Key Players & Entities
- Ashford Hospitality Trust, Inc. (company) — Registrant
- October 15, 2024 (date) — Filing Date
- Series D Preferred Stock (security) — Mentioned in filing
- Series F Preferred Stock (security) — Mentioned in filing
- Series G Preferred Stock (security) — Mentioned in filing
- Series H Preferred Stock (security) — Mentioned in filing
- Series I Preferred Stock (security) — Mentioned in filing
FAQ
What specific material modifications to the rights of security holders are detailed in this 8-K filing?
The filing indicates material modifications to the rights of security holders, but the specific details of these modifications are not provided in the provided text excerpt.
What is the primary purpose of this 8-K filing for Ashford Hospitality Trust?
The primary purpose is to report material modifications to the rights of security holders, Regulation FD disclosures, and other events as of October 15, 2024.
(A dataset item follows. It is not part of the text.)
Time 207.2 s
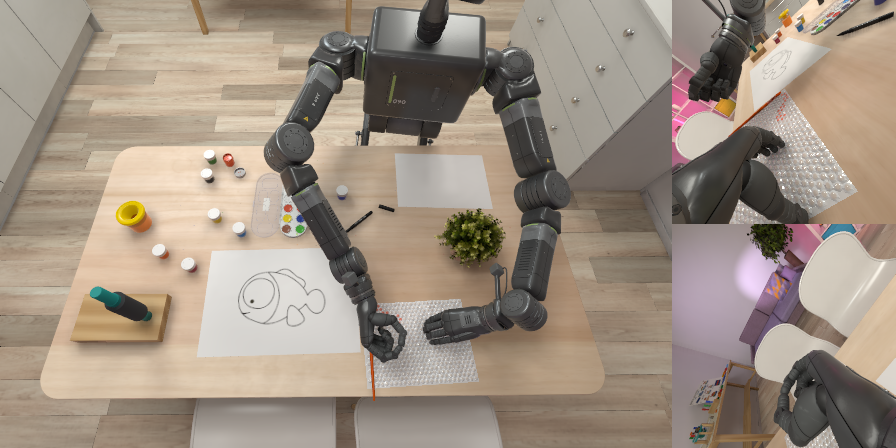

Which series of preferred stock are mentioned in this filing?
The filing mentions Series D, Series F, Series G, Series H, and Series I Preferred Stock, in addition to common stock.
When was this 8-K filing submitted to the SEC?
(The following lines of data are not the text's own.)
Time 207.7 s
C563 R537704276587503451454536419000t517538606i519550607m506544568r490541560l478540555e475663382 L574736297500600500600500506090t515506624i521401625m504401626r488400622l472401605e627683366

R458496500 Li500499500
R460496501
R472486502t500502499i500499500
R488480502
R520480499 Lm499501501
This 8-K filing was submitted on October 15, 2024.
What is Ashford Hospitality Trust's state of incorporation?
Ashford Hospitality Trust, Inc. is incorporated in Maryland.
Filing Stats: 1,277 words · 5 min read · ~4 pages · Grade level 13.8 · Accepted 2024-10-15 16:06:58
Key Financial Figures
- $0.01 — f the Company's common stock, par value $0.01 per share (the "Common Stock"), at a ra
- $1.00 — k to regain compliance with the minimum $1.00 continued listing requirement for the l
Filing Documents
- aht-20241015.htm (8-K) — 39KB
- aht2024q3rsspr.htm (EX-99.1) — 12KB
- image_1aa.jpg (GRAPHIC) — 194KB
- 0001232582-24-000130.txt ( ) — 508KB
- aht-20241015.xsd (EX-101.SCH) — 3KB
- aht-20241015_def.xml (EX-101.DEF) — 17KB
- aht-20241015_lab.xml (EX-101.LAB) — 31KB
- aht-20241015_pre.xml (EX-101.PRE) — 18KB
- aht-20241015_htm.xml (XML) — 7KB
03 MATERIAL MODIFICATIONS TO RIGHTS OF SECURITY HOLDERS
ITEM 3.03 MATERIAL MODIFICATIONS TO RIGHTS OF SECURITY HOLDERS. The disclosure set forth under Item 8.01 below is incorporated herein by reference.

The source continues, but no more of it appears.